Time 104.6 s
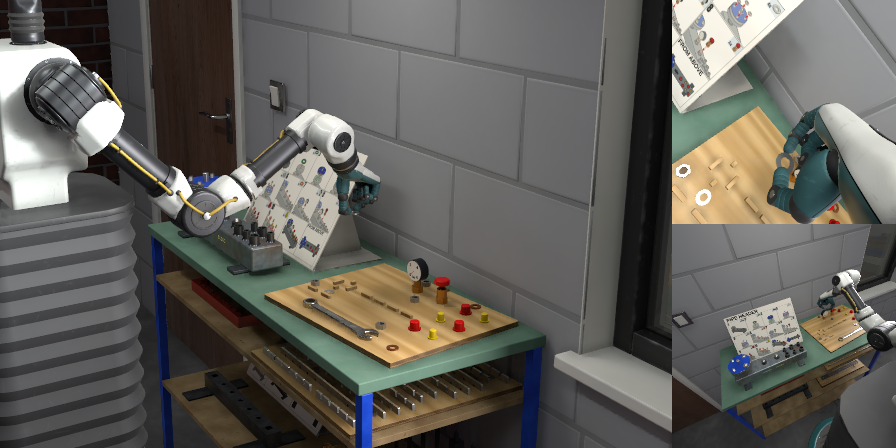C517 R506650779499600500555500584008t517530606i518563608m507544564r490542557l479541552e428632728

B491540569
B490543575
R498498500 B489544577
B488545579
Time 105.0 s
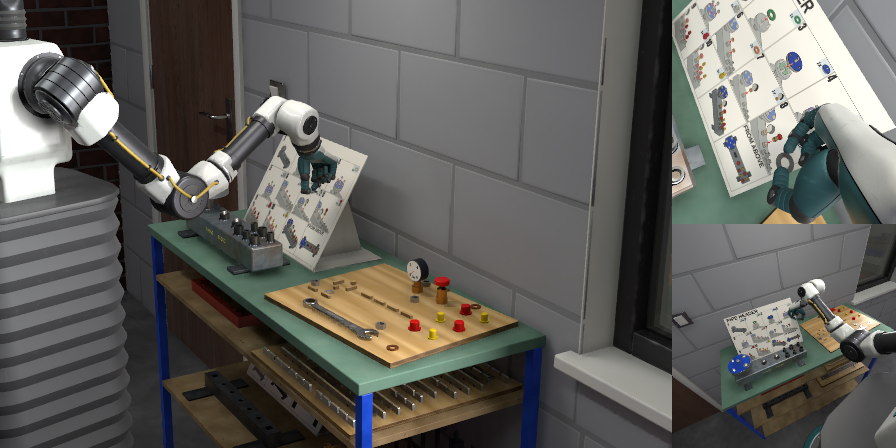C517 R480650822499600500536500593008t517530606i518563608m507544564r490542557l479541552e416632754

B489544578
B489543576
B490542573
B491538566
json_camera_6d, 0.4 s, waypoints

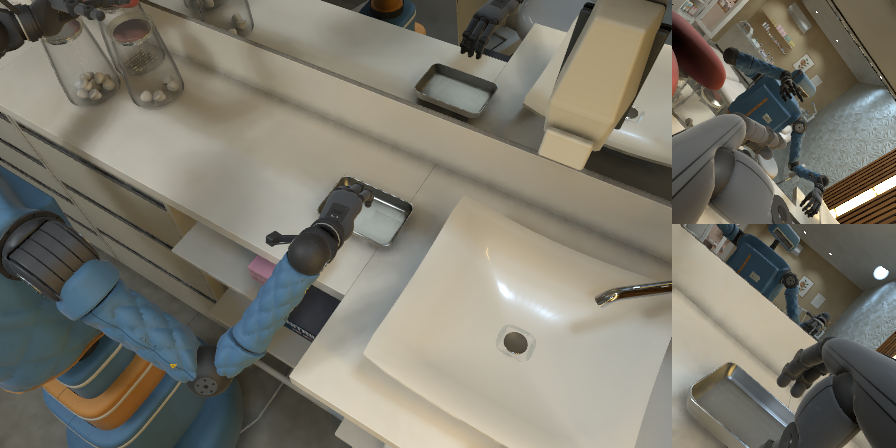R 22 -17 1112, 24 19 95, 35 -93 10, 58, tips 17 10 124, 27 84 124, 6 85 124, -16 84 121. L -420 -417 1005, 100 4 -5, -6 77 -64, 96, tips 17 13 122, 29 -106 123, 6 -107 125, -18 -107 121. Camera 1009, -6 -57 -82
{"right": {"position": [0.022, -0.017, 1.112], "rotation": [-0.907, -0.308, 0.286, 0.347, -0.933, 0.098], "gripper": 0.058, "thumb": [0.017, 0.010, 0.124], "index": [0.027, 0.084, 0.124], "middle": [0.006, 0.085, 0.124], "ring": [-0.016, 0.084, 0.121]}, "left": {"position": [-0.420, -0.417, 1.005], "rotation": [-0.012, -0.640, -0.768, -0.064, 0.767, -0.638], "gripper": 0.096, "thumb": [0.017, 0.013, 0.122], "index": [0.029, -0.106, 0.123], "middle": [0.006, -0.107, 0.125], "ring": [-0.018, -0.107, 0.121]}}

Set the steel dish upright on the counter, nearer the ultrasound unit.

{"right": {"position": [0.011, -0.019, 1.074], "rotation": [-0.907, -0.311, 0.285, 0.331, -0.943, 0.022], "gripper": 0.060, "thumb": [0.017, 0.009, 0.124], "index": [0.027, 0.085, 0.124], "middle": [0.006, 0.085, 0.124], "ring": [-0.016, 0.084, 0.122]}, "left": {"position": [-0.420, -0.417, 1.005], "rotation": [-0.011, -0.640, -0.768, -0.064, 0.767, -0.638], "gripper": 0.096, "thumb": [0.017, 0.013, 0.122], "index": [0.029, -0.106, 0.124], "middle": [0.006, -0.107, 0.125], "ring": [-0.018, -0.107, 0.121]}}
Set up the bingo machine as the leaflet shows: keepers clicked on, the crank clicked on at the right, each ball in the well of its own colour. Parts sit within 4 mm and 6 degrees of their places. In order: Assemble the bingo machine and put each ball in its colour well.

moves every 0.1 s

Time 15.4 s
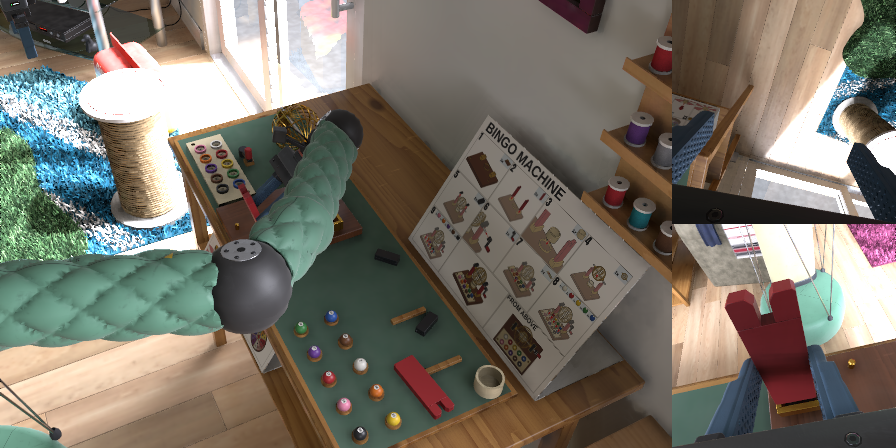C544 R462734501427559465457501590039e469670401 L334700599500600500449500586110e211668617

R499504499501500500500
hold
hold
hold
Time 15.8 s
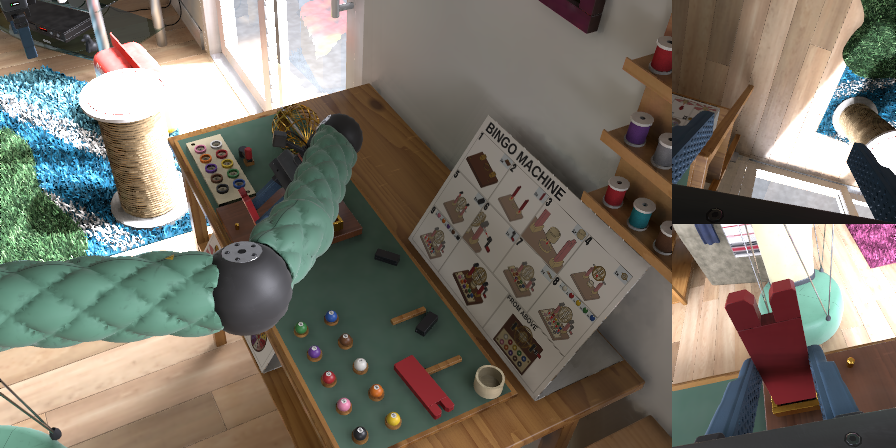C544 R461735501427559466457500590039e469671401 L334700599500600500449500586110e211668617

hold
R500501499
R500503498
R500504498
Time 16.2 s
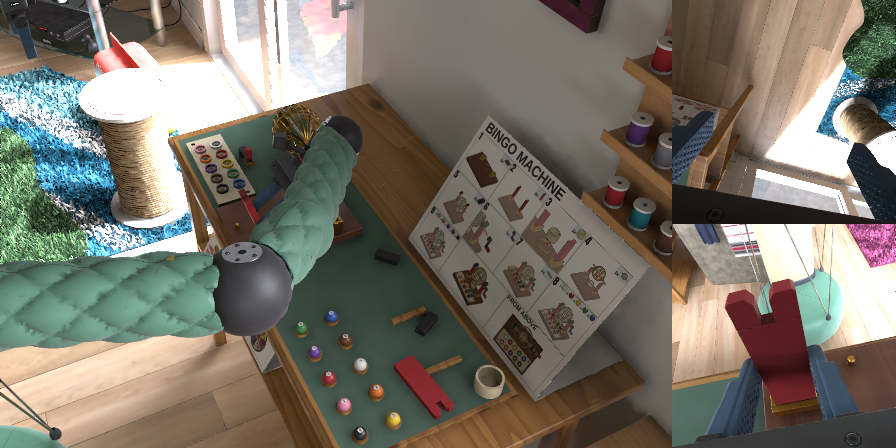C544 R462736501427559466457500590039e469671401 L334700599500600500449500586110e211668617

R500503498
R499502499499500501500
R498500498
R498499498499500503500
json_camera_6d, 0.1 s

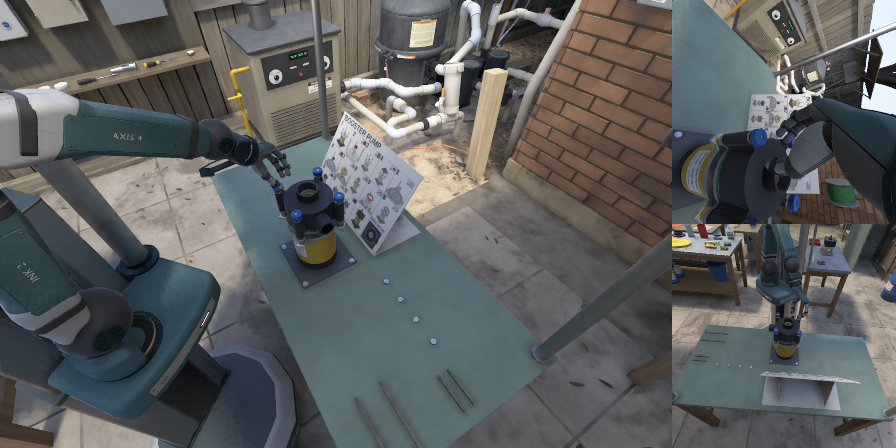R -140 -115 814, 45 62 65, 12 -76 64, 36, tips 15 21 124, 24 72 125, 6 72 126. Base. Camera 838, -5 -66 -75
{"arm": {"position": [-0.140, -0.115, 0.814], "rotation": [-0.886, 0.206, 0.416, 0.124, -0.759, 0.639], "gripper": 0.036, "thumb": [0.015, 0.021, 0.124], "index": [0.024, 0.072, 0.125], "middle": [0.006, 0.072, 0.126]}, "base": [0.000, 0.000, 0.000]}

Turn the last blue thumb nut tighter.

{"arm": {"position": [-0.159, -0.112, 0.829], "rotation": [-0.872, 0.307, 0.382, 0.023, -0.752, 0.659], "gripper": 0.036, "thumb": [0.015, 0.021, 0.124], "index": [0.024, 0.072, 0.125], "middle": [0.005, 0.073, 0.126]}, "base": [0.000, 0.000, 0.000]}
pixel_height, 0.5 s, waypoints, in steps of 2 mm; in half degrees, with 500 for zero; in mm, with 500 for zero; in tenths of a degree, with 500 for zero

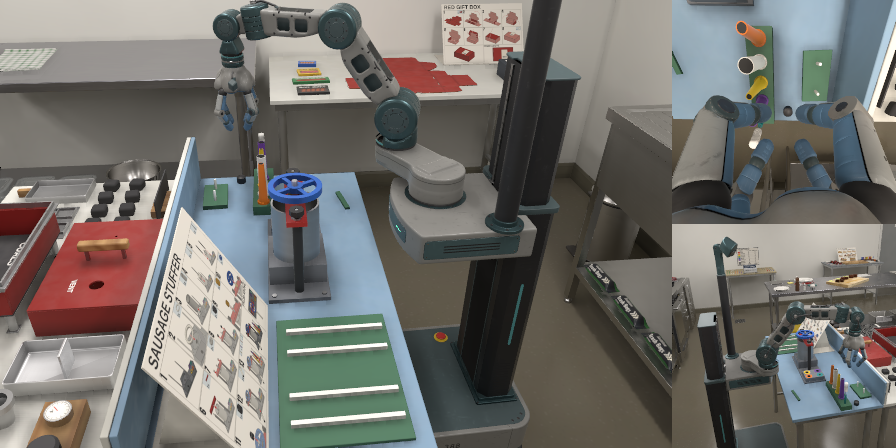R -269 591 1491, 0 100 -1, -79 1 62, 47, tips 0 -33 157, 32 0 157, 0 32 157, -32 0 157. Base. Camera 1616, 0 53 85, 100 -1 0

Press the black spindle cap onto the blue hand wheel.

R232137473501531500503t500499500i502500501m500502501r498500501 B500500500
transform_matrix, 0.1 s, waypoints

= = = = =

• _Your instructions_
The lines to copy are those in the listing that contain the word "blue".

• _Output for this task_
Turn the last blue thumb nut tighter.
Press the black spindle cap onto the blue hand wheel.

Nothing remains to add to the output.